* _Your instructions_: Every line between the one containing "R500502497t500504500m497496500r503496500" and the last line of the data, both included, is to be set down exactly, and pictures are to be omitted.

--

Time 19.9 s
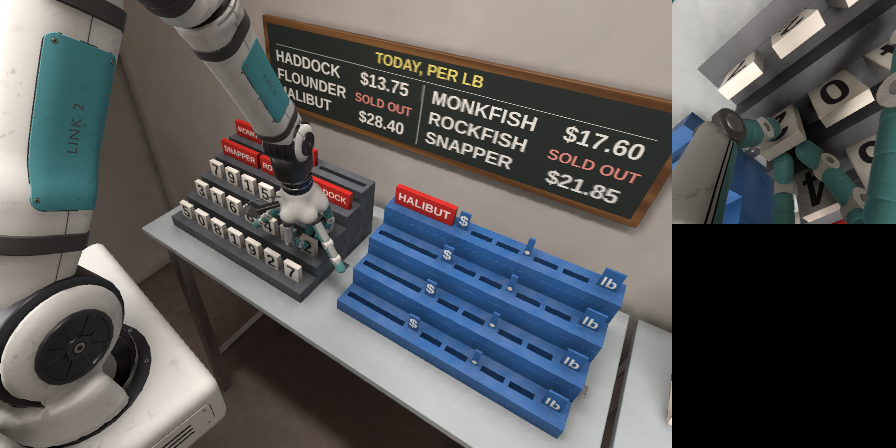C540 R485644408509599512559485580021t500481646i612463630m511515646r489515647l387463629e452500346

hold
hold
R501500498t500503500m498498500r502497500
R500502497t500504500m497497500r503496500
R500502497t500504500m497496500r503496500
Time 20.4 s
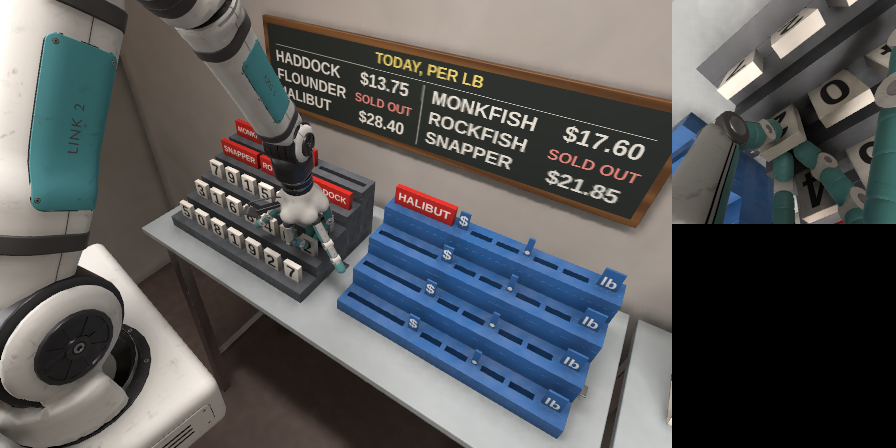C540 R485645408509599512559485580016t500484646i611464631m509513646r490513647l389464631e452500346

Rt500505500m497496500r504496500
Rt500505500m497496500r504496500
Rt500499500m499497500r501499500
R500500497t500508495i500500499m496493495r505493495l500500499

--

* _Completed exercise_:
R500502497t500504500m497496500r503496500
Time 20.4 s
C540 R485645408509599512559485580016t500484646i611464631m509513646r490513647l389464631e452500346

Rt500505500m497496500r504496500
Rt500505500m497496500r504496500
Rt500499500m499497500r501499500
R500500497t500508495i500500499m496493495r505493495l500500499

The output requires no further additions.